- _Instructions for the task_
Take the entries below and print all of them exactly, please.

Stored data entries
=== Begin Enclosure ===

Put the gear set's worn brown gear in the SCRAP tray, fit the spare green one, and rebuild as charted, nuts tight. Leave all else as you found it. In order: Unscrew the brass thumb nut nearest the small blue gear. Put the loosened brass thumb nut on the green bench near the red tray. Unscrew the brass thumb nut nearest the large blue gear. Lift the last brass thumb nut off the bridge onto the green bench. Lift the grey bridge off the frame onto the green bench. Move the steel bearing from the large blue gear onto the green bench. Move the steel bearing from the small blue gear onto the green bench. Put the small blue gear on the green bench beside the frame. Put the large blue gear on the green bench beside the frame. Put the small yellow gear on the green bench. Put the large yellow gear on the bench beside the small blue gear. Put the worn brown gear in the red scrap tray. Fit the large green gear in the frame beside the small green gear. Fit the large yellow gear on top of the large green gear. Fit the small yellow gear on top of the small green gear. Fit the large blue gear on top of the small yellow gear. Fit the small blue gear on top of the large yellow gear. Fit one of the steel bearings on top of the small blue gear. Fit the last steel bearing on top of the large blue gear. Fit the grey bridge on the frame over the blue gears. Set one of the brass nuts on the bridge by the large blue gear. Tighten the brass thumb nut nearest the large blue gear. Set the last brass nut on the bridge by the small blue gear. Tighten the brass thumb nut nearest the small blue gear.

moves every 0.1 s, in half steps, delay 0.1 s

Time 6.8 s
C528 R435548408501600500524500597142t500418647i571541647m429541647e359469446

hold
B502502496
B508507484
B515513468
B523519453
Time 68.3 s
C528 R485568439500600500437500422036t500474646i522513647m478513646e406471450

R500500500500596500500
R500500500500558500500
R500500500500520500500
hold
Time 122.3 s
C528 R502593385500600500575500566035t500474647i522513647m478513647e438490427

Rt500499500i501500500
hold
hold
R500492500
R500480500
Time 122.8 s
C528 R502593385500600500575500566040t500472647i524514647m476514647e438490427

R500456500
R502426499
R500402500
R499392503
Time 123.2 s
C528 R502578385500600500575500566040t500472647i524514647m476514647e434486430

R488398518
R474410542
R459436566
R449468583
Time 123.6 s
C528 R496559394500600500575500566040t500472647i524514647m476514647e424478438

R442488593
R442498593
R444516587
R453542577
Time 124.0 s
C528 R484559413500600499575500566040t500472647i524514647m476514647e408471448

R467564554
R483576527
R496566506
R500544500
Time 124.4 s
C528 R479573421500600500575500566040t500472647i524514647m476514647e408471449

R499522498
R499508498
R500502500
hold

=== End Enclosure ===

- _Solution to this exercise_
Put the gear set's worn brown gear in the SCRAP tray, fit the spare green one, and rebuild as charted, nuts tight. Leave all else as you found it. In order: Unscrew the brass thumb nut nearest the small blue gear. Put the loosened brass thumb nut on the green bench near the red tray. Unscrew the brass thumb nut nearest the large blue gear. Lift the last brass thumb nut off the bridge onto the green bench. Lift the grey bridge off the frame onto the green bench. Move the steel bearing from the large blue gear onto the green bench. Move the steel bearing from the small blue gear onto the green bench. Put the small blue gear on the green bench beside the frame. Put the large blue gear on the green bench beside the frame. Put the small yellow gear on the green bench. Put the large yellow gear on the bench beside the small blue gear. Put the worn brown gear in the red scrap tray. Fit the large green gear in the frame beside the small green gear. Fit the large yellow gear on top of the large green gear. Fit the small yellow gear on top of the small green gear. Fit the large blue gear on top of the small yellow gear. Fit the small blue gear on top of the large yellow gear. Fit one of the steel bearings on top of the small blue gear. Fit the last steel bearing on top of the large blue gear. Fit the grey bridge on the frame over the blue gears. Set one of the brass nuts on the bridge by the large blue gear. Tighten the brass thumb nut nearest the large blue gear. Set the last brass nut on the bridge by the small blue gear. Tighten the brass thumb nut nearest the small blue gear.

moves every 0.1 s, in half steps, delay 0.1 s

Time 6.8 s
C528 R435548408501600500524500597142t500418647i571541647m429541647e359469446

hold
B502502496
B508507484
B515513468
B523519453
Time 68.3 s
C528 R485568439500600500437500422036t500474646i522513647m478513646e406471450

R500500500500596500500
R500500500500558500500
R500500500500520500500
hold
Time 122.3 s
C528 R502593385500600500575500566035t500474647i522513647m478513647e438490427

Rt500499500i501500500
hold
hold
R500492500
R500480500
Time 122.8 s
C528 R502593385500600500575500566040t500472647i524514647m476514647e438490427

R500456500
R502426499
R500402500
R499392503
Time 123.2 s
C528 R502578385500600500575500566040t500472647i524514647m476514647e434486430

R488398518
R474410542
R459436566
R449468583
Time 123.6 s
C528 R496559394500600500575500566040t500472647i524514647m476514647e424478438

R442488593
R442498593
R444516587
R453542577
Time 124.0 s
C528 R484559413500600499575500566040t500472647i524514647m476514647e408471448

R467564554
R483576527
R496566506
R500544500
Time 124.4 s
C528 R479573421500600500575500566040t500472647i524514647m476514647e408471449

R499522498
R499508498
R500502500
hold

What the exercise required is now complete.